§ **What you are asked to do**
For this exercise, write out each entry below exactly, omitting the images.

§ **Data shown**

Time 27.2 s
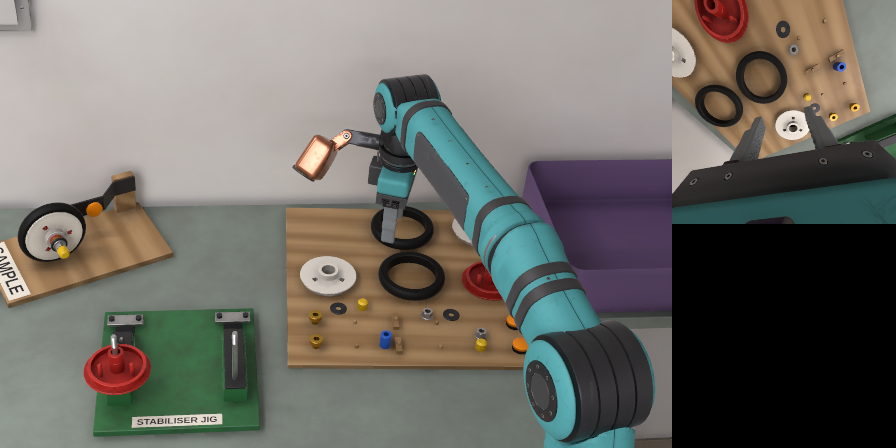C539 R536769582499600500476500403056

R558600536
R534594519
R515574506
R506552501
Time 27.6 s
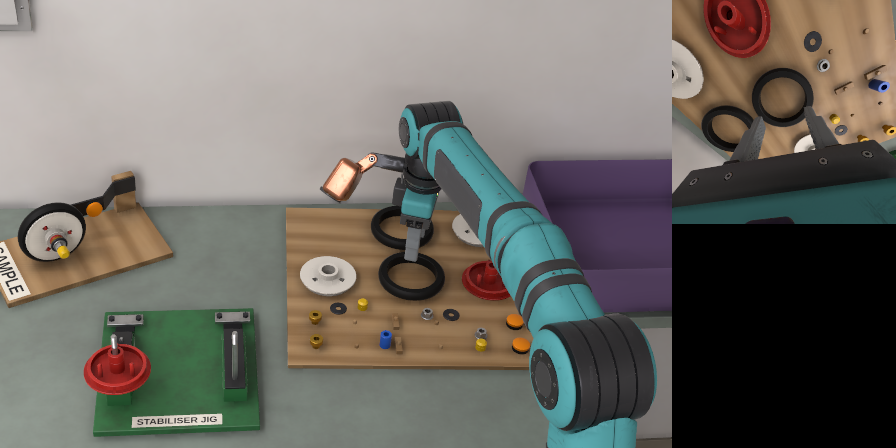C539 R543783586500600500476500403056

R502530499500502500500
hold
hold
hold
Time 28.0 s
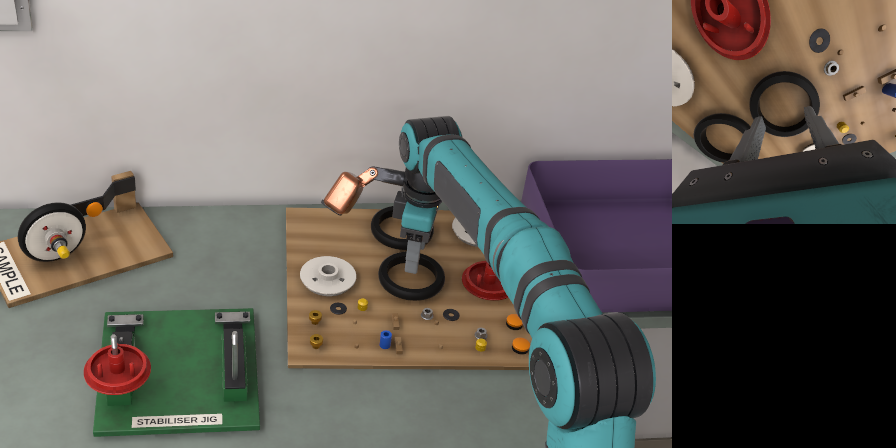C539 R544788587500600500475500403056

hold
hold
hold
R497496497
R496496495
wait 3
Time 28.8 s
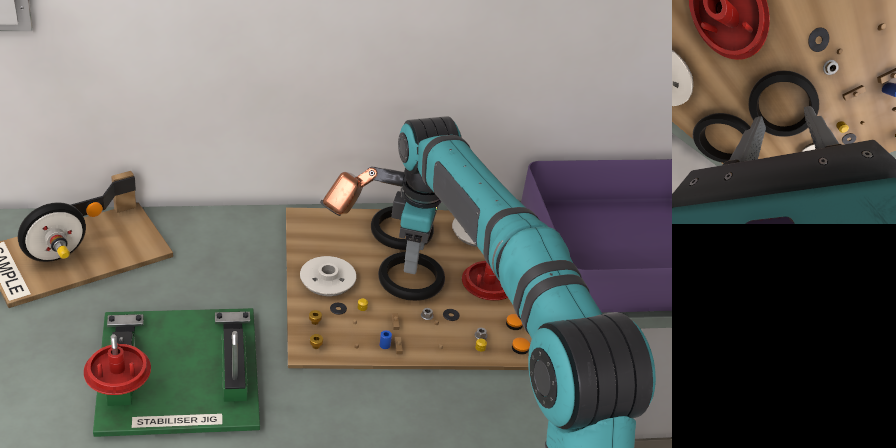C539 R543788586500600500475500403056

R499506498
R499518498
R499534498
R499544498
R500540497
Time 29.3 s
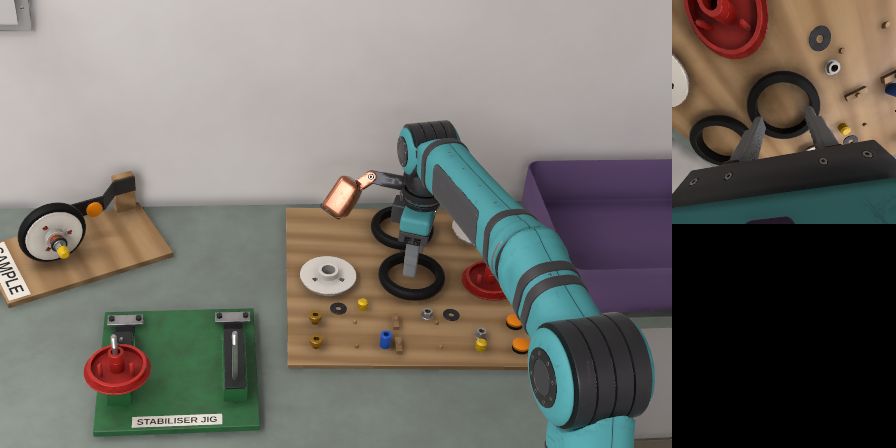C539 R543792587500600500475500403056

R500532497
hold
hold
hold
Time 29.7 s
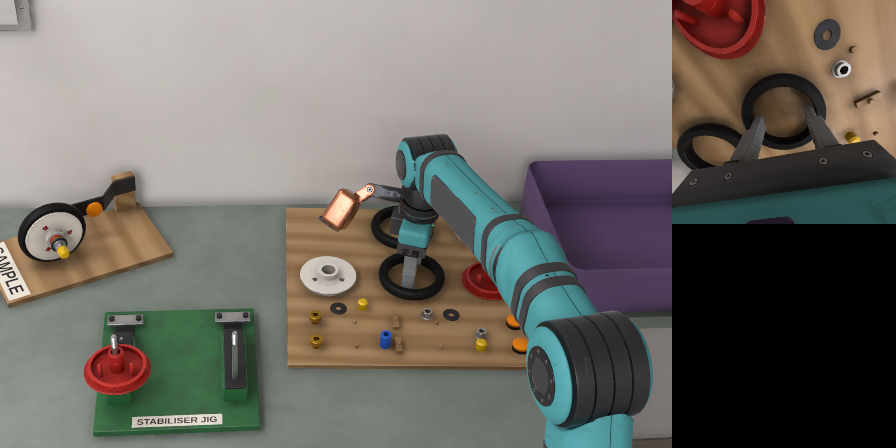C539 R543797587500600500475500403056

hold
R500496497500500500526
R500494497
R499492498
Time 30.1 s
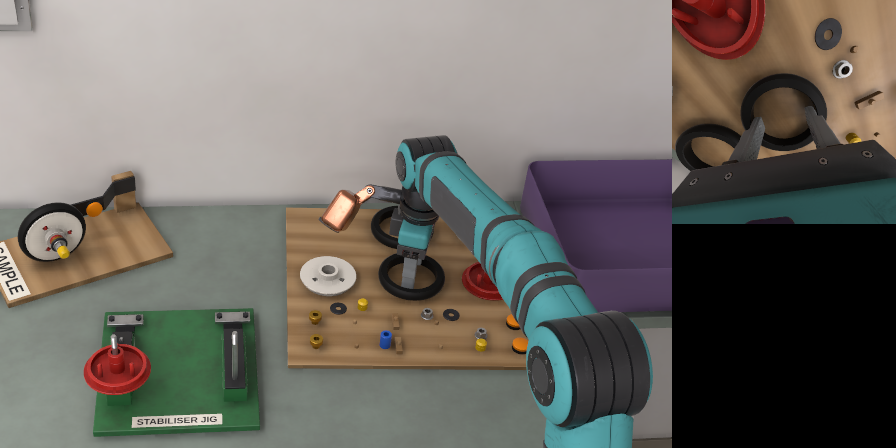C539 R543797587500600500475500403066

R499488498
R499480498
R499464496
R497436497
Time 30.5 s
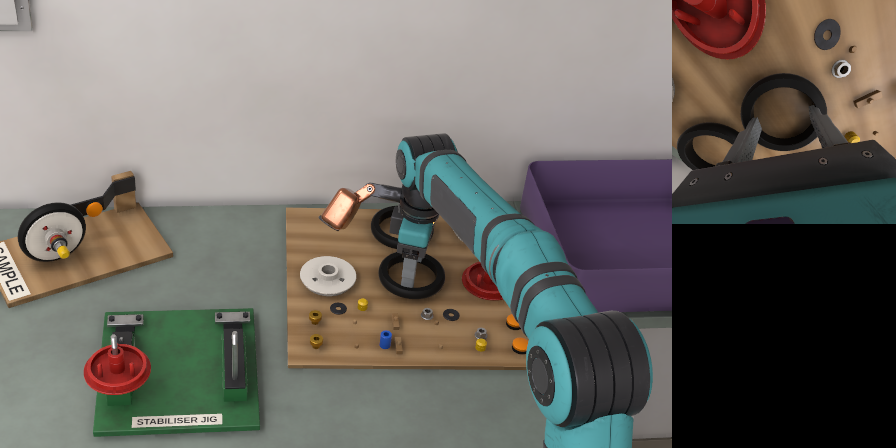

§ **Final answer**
Time 27.2 s
C539 R536769582499600500476500403056

R558600536
R534594519
R515574506
R506552501
Time 27.6 s
C539 R543783586500600500476500403056

R502530499500502500500
hold
hold
hold
Time 28.0 s
C539 R544788587500600500475500403056

hold
hold
hold
R497496497
R496496495
wait 3
Time 28.8 s
C539 R543788586500600500475500403056

R499506498
R499518498
R499534498
R499544498
R500540497
Time 29.3 s
C539 R543792587500600500475500403056

R500532497
hold
hold
hold
Time 29.7 s
C539 R543797587500600500475500403056

hold
R500496497500500500526
R500494497
R499492498
Time 30.1 s
C539 R543797587500600500475500403066

R499488498
R499480498
R499464496
R497436497
Time 30.5 s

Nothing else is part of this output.